Re: how is number of mappers determined in mapside join?

2012-03-19 Thread Bruce Bian
Hi Bejoy,
Thanks for your reply.
The function is from the book, Hadoop The Definitive Guide 2nd edition. On
page 203 there is
"The split size is calculated by the formula (see the computeSplitSize()
method in FileInputFormat): max(minimumSize, min(maximumSize, blockSize))
by default:minimumSize < blockSize < maximumSize so the split size is
blockSize."

And I've actually used the HDFS block size to control the number of mappers
launched before.
So as to your response, do you mean that any value of the data between 1B
and 256MB is OK for the mappers to process?
Then the only way I can think of to increase the #mappers is to reduce the
max split size.

Regards,
Bruce

On Mon, Mar 19, 2012 at 8:48 PM, Bejoy Ks  wrote:

> Hi Bruce
>   In map side join the smaller table is loader in memory and hence the
> number of mappers is dependent only on the data on larger table. Say If
> CombineHiveInputFormat is used and we have our hdfs block size as 32 mb,
> min split size as 1B and max split size as 256 mb. Which means one mapper
> would be processing data chunks not less than 1B and not more than 256 MB.
> So based on that mappers would be triggered,
> so a possibility in your case
> mapper 1 - 200 MB
> mapper 2 - 120 MB
> mapper 3 - 140 MB
> Every mapper is processing data whose size id between 1B and 256 MB.
> Totally of 460 MB, your table size.
>
> I'm not sure of the formula you posted here, Can you point me to the
> document from which you got this?
>
> Regards
> Bejoy
>
>   --
> *From:* Bruce Bian 
> *To:* user@hive.apache.org
> *Sent:* Monday, March 19, 2012 2:42 PM
> *Subject:* how is number of mappers determined in mapside join?
>
> Hi there,
> when I'm executing the following queries in hive
>
> set hive.auto.convert.join = true;
> CREATE TABLE IDAP_ROOT as
> SELECT a.*,b.acnt_no
> FROM idap_pi_root a LEFT OUTER JOIN idap_pi_root_acnt b ON
> a.acnt_id=b.acnt_id
>
> the number of mappers to run in the mapside join is 3, how is it
> determined? When launching a job in hadoop mapreduce, i know it's
> determined by the function
> max(Min split size, min(Max split size, HDFS blockSize)) which in my
> configuration is max(1B, min(256MB ,32MB)=32MB and the two tables are 460MB
> and 1.5MB respectively.
> Thus I thought the mappers to launch to be around 15, which is not the
> case.
>
> Thanks
> Bruce
>
>
>


Re: how is number of mappers determined in mapside join?
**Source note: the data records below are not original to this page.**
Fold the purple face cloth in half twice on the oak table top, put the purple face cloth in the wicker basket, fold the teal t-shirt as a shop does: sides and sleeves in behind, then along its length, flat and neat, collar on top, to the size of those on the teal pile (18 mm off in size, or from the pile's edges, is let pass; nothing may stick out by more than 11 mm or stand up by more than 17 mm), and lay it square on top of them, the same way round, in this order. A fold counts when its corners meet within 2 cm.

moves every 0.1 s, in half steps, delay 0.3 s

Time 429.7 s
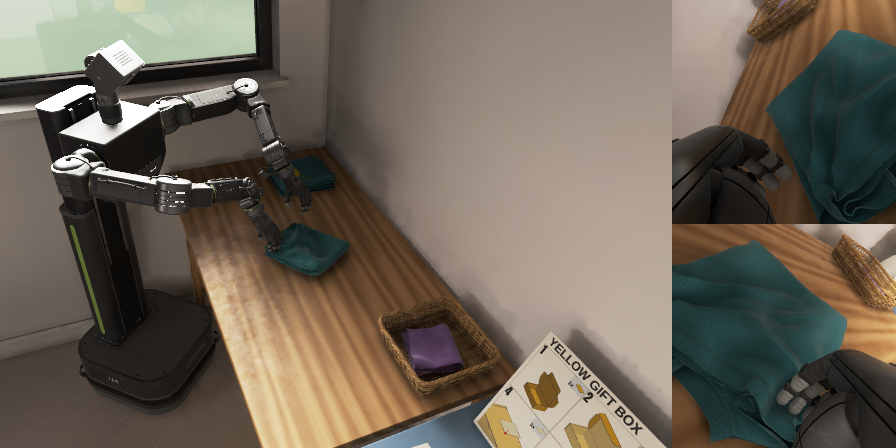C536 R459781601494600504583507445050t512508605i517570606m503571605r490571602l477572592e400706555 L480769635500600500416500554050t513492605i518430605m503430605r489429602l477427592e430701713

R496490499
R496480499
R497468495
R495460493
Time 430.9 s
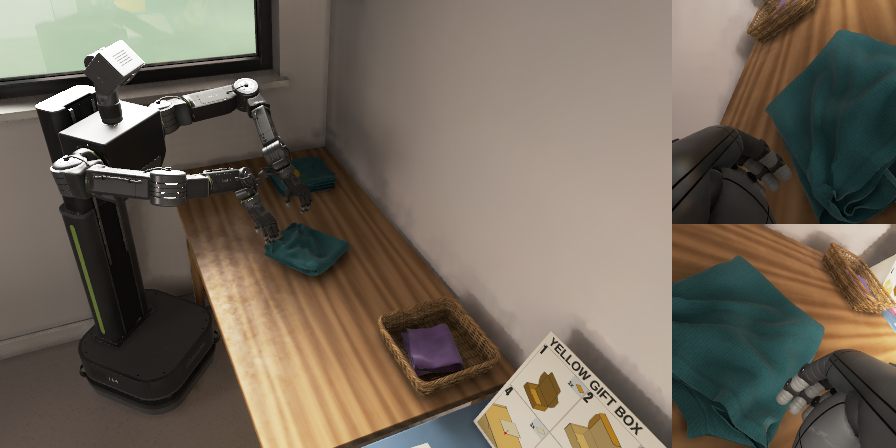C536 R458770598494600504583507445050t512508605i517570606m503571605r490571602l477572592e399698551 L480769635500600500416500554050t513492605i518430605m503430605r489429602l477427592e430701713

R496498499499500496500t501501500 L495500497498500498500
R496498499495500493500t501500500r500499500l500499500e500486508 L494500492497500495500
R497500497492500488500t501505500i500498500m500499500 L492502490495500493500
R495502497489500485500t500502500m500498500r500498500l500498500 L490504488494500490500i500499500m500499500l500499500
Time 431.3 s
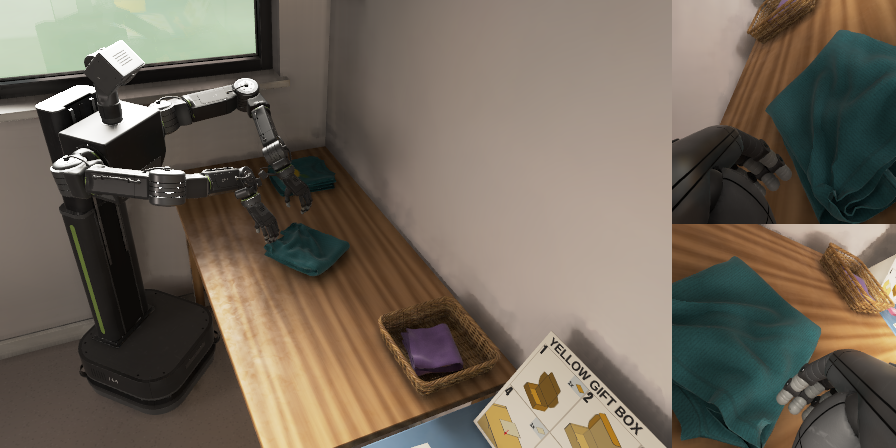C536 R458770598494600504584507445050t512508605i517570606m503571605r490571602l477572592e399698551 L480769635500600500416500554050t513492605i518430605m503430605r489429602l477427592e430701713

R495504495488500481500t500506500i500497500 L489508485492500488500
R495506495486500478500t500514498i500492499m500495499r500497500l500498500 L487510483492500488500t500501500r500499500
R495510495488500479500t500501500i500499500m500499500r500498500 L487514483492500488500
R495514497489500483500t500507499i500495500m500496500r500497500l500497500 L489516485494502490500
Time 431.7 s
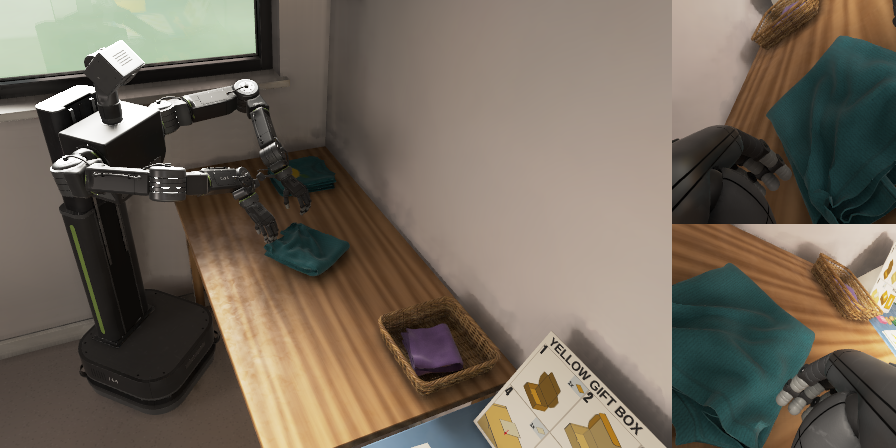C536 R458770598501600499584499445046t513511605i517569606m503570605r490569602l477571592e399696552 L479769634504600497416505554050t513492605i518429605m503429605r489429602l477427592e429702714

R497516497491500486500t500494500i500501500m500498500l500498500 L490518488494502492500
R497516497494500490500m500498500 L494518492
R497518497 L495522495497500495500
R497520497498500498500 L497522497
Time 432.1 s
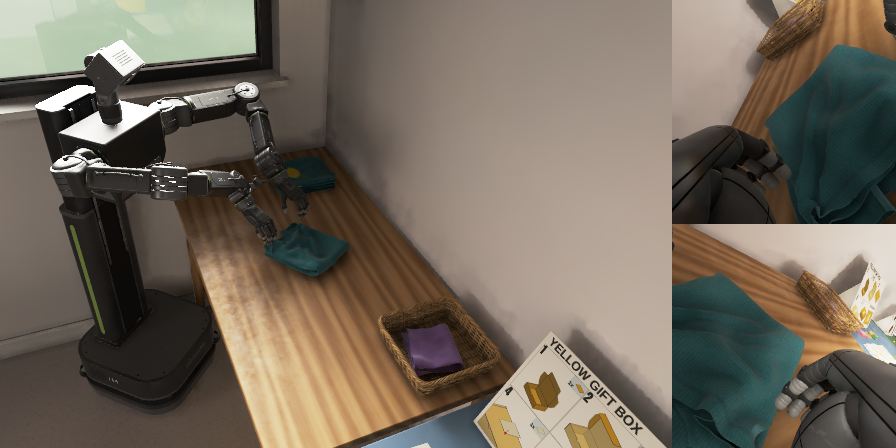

2012-03-19 Thread Bejoy Ks
Hi Bruce
      In map side join the smaller table is loader in memory and hence the 
number of mappers is dependent only on the data on larger table. Say If 
CombineHiveInputFormat is used and we have our hdfs block size as 32 mb, min 
split size as 1B and max split size as 256 mb. Which means one mapper would be 
processing data chunks not less than 1B and not more than 256 MB. So based on 
that mappers would be triggered, 
so a possibility in your case
mapper 1 - 200 MB
mapper 2 - 120 MB
mapper 3 - 140 MB
Every mapper is processing data whose size id between 1B and 256 MB. Totally of 
460 MB, your table size.

I'm not sure of the formula you posted here, Can you point me to the document 
from which you got this?

Regards
Bejoy



 From: Bruce Bian 
To: user@hive.apache.org 
Sent: Monday, March 19, 2012 2:42 PM
Subject: how is number of mappers determined in mapside join?
 

Hi there,
when I'm executing the following queries in hive

set hive.auto.convert.join = true;
CREATE TABLE IDAP_ROOT as
SELECT a.*,b.acnt_no
FROM idap_pi_root a LEFT OUTER JOIN idap_pi_root_acnt b ON a.acnt_id=b.acnt_id

the number of mappers to run in the mapside join is 3, how is it determined? 
When launching a job in hadoop mapreduce, i know it's determined by the function
max(Min split size, min(Max split size, HDFS blockSize)) which in my 
configuration is max(1B, min(256MB ,32MB)=32MB and the two tables are 460MB and 
1.5MB respectively.
Thus I thought the mappers to launch to be around 15, which is not the case.

Thanks
Bruce